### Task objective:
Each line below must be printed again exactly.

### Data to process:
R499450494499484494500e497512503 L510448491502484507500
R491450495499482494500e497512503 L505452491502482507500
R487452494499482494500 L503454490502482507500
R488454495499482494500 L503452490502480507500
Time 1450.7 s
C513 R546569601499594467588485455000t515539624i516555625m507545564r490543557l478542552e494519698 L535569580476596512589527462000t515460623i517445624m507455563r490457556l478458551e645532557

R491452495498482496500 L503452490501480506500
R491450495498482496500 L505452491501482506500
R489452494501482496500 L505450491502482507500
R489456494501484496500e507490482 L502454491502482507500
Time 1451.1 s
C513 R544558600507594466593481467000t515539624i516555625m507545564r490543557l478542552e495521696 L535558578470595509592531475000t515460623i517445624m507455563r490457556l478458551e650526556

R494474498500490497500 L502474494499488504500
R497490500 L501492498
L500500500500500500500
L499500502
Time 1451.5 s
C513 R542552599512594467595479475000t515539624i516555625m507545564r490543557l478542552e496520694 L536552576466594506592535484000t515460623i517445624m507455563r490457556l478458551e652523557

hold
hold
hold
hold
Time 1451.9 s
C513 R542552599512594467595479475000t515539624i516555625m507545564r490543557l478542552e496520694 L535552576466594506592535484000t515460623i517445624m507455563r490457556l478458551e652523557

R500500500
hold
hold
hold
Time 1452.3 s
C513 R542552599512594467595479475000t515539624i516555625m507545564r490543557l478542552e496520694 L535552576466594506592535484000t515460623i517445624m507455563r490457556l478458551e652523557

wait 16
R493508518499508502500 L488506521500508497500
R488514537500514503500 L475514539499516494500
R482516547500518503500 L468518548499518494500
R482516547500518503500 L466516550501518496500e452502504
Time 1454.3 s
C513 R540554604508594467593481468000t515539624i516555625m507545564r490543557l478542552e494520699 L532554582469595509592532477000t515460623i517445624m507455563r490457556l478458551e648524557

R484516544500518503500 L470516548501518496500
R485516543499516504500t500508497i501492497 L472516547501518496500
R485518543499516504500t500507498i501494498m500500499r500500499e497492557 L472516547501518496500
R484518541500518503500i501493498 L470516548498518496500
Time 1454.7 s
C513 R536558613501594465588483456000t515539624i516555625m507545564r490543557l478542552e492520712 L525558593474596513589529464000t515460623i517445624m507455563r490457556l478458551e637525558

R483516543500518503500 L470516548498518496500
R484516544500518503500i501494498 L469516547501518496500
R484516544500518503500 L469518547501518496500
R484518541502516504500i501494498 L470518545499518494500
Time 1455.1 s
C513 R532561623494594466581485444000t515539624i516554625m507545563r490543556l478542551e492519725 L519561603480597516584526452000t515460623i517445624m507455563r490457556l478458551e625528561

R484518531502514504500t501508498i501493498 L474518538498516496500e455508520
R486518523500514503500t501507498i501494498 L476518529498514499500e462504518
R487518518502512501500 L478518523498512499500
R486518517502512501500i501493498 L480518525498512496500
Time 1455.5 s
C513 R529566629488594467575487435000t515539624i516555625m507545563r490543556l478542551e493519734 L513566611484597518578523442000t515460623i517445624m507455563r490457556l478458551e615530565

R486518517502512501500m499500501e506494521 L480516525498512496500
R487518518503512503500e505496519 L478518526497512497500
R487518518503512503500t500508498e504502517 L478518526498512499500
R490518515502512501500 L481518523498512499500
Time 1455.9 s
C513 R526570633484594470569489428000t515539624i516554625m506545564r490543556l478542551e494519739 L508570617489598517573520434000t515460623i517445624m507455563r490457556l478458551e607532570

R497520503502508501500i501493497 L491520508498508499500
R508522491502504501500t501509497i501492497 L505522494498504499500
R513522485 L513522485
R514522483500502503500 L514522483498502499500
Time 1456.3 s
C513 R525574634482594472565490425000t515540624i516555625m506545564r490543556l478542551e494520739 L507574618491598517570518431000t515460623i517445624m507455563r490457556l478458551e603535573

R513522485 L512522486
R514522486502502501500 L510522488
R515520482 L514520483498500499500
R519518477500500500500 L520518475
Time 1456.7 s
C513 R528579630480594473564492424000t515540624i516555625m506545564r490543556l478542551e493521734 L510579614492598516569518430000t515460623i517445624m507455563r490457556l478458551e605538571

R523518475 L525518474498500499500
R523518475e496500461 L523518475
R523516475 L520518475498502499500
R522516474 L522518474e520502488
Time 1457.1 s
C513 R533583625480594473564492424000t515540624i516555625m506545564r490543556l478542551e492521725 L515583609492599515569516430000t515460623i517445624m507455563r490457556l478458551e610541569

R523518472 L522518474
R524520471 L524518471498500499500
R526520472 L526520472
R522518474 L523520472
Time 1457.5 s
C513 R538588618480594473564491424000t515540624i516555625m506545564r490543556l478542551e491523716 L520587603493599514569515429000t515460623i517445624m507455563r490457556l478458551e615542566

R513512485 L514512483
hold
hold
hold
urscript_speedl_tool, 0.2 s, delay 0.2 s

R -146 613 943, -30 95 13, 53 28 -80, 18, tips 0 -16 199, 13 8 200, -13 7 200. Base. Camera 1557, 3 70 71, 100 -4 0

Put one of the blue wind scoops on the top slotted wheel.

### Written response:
R499450494499484494500e497512503 L510448491502484507500
R491450495499482494500e497512503 L505452491502482507500
R487452494499482494500 L503454490502482507500
R488454495499482494500 L503452490502480507500
Time 1450.7 s
C513 R546569601499594467588485455000t515539624i516555625m507545564r490543557l478542552e494519698 L535569580476596512589527462000t515460623i517445624m507455563r490457556l478458551e645532557

R491452495498482496500 L503452490501480506500
R491450495498482496500 L505452491501482506500
R489452494501482496500 L505450491502482507500
R489456494501484496500e507490482 L502454491502482507500
Time 1451.1 s
C513 R544558600507594466593481467000t515539624i516555625m507545564r490543557l478542552e495521696 L535558578470595509592531475000t515460623i517445624m507455563r490457556l478458551e650526556

R494474498500490497500 L502474494499488504500
R497490500 L501492498
L500500500500500500500
L499500502
Time 1451.5 s
C513 R542552599512594467595479475000t515539624i516555625m507545564r490543557l478542552e496520694 L536552576466594506592535484000t515460623i517445624m507455563r490457556l478458551e652523557

hold
hold
hold
hold
Time 1451.9 s
C513 R542552599512594467595479475000t515539624i516555625m507545564r490543557l478542552e496520694 L535552576466594506592535484000t515460623i517445624m507455563r490457556l478458551e652523557

R500500500
hold
hold
hold
Time 1452.3 s
C513 R542552599512594467595479475000t515539624i516555625m507545564r490543557l478542552e496520694 L535552576466594506592535484000t515460623i517445624m507455563r490457556l478458551e652523557

wait 16
R493508518499508502500 L488506521500508497500
R488514537500514503500 L475514539499516494500
R482516547500518503500 L468518548499518494500
R482516547500518503500 L466516550501518496500e452502504
Time 1454.3 s
C513 R540554604508594467593481468000t515539624i516555625m507545564r490543557l478542552e494520699 L532554582469595509592532477000t515460623i517445624m507455563r490457556l478458551e648524557

R484516544500518503500 L470516548501518496500
R485516543499516504500t500508497i501492497 L472516547501518496500
R485518543499516504500t500507498i501494498m500500499r500500499e497492557 L472516547501518496500
R484518541500518503500i501493498 L470516548498518496500
Time 1454.7 s
C513 R536558613501594465588483456000t515539624i516555625m507545564r490543557l478542552e492520712 L525558593474596513589529464000t515460623i517445624m507455563r490457556l478458551e637525558

R483516543500518503500 L470516548498518496500
R484516544500518503500i501494498 L469516547501518496500
R484516544500518503500 L469518547501518496500
R484518541502516504500i501494498 L470518545499518494500
Time 1455.1 s
C513 R532561623494594466581485444000t515539624i516554625m507545563r490543556l478542551e492519725 L519561603480597516584526452000t515460623i517445624m507455563r490457556l478458551e625528561

R484518531502514504500t501508498i501493498 L474518538498516496500e455508520
R486518523500514503500t501507498i501494498 L476518529498514499500e462504518
R487518518502512501500 L478518523498512499500
R486518517502512501500i501493498 L480518525498512496500
Time 1455.5 s
C513 R529566629488594467575487435000t515539624i516555625m507545563r490543556l478542551e493519734 L513566611484597518578523442000t515460623i517445624m507455563r490457556l478458551e615530565

R486518517502512501500m499500501e506494521 L480516525498512496500
R487518518503512503500e505496519 L478518526497512497500
R487518518503512503500t500508498e504502517 L478518526498512499500
R490518515502512501500 L481518523498512499500
Time 1455.9 s
C513 R526570633484594470569489428000t515539624i516554625m506545564r490543556l478542551e494519739 L508570617489598517573520434000t515460623i517445624m507455563r490457556l478458551e607532570

R497520503502508501500i501493497 L491520508498508499500
R508522491502504501500t501509497i501492497 L505522494498504499500
R513522485 L513522485
R514522483500502503500 L514522483498502499500
Time 1456.3 s
C513 R525574634482594472565490425000t515540624i516555625m506545564r490543556l478542551e494520739 L507574618491598517570518431000t515460623i517445624m507455563r490457556l478458551e603535573

R513522485 L512522486
R514522486502502501500 L510522488
R515520482 L514520483498500499500
R519518477500500500500 L520518475
Time 1456.7 s
C513 R528579630480594473564492424000t515540624i516555625m506545564r490543556l478542551e493521734 L510579614492598516569518430000t515460623i517445624m507455563r490457556l478458551e605538571

R523518475 L525518474498500499500
R523518475e496500461 L523518475
R523516475 L520518475498502499500
R522516474 L522518474e520502488
Time 1457.1 s
C513 R533583625480594473564492424000t515540624i516555625m506545564r490543556l478542551e492521725 L515583609492599515569516430000t515460623i517445624m507455563r490457556l478458551e610541569

R523518472 L522518474
R524520471 L524518471498500499500
R526520472 L526520472
R522518474 L523520472
Time 1457.5 s
C513 R538588618480594473564491424000t515540624i516555625m506545564r490543556l478542551e491523716 L520587603493599514569515429000t515460623i517445624m507455563r490457556l478458551e615542566

R513512485 L514512483
hold
hold
hold
urscript_speedl_tool, 0.2 s, delay 0.2 s

R -146 613 943, -30 95 13, 53 28 -80, 18, tips 0 -16 199, 13 8 200, -13 7 200. Base. Camera 1557, 3 70 71, 100 -4 0

Put one of the blue wind scoops on the top slotted wheel.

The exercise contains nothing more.